How could it be that simple? My chest tightens and my breath shortens and my head starts spinning again, and I understand.

It’s a cycle.

It will come back around, this crippling guilt, this enormous shame, as long as I let it, but nothing will ever change. The futility of it angers me because while I’m sitting here unable to breathe, punishing myself every day, my life is waiting for me. I must embrace the necessity of finding joy in the borders of my own soul, sketching the parameters of contentment along the lines of my heart and myself. Not because everything is perfect with my kids. Things will never be perfect. I have to let go of perfect. Not because I’m guaranteed a happily ever after. Maybe one day I can get Josiah back. Maybe, against all odds, he’ll give me another chance. Or he may never love me again. Even if he doesn’t, I can’t live like this. There is a corner of my heart, a room in my soul, where I must choose joy just for me and just because I want to be free of this. I want to heal, to be the best, most complete version of myself for my children, for my mother, for my friends.

Most of all, for me.

So when will I forgive myself and be about the business of making the life I deserve, even when I don’t feel I do deserve that life?
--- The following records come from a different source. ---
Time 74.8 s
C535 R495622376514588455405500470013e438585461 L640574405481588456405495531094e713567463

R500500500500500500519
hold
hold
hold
I lift my head, swipe at the tears lingering on my cheeks, and nod to the pen poised over Dr. Abrams’s pad.

“Today,” I say. “Write down ‘today.’”

Chapter Thirty-Three

Josiah

It’s Deja’s fourteenth birthday, and I’m surprised by how emotional I am about it.

I blame Musa.

He may have me a little too in touch with my feelings because when I woke up this morning, I pulled up photos of the day my daughter was born. Starting with the trip to the hospital. Yasmen insisted we capture everything, so I have dozens of pictures documenting her labor progression, going from a tight smile in the first, to an irritated scowl, to finally a full-on-wrath photo with her mouth stretched open on a bellow. I can laugh about it now, but it was our first pregnancy. I was scared shitless. What did I know about being a father? I’d had so little time with mine, I just knew I’d screw it up. That I’d fail Deja, disappoint Yasmen. I hadn’t been able to express it then. So I basically grunted my way through that nine months, sure that I would break out in hives, my anxiety was so high by the end.
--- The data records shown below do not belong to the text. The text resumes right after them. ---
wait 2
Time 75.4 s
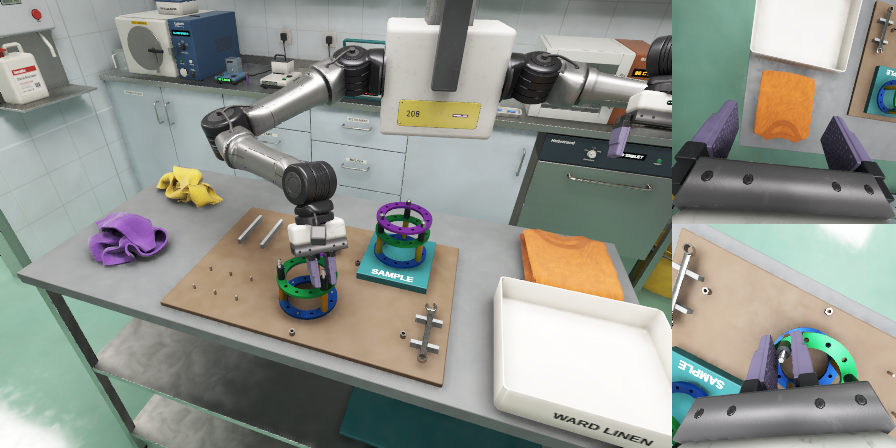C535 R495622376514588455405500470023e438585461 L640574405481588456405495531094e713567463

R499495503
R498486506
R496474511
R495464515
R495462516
I can’t take all the credit for the beautiful young woman bouncing down the staircase, hair big and curly, lips pink and shiny with gloss, but I didn’t ruin her.

Not yet at least.

“Daddy!” Dejah practically hurls herself down the last two steps and into my arms.

The air whoofs out of me as I absorb the impact of her small frame. My arms tighten around her and pull her even closer. She’s precious. Defiant. Strong-willed. Hardheaded and sometimes downright petty, but she’s mine, and anyone who wants to fuck with her has to go through me first.

“I can’t breathe,” she fake chokes.

“Brat.” I give her a shake before releasing her. “Happy birthday, squirrel.”

Her surprised eyes lift to mine. “You haven’t called me that since I was a kid.”

“News flash. You’re still a kid. Fourteen ain’t grown.”

She’s right, though. I haven’t called her that in years. She used to be so quick as a toddler, scampering from place to place. Before we could reach her, she was off to some other life-threatening adventure. At least to me, as a first-time dad, everything felt life-threatening.

“It’s cute,” she says. “But please don’t call me that in front of my friends.”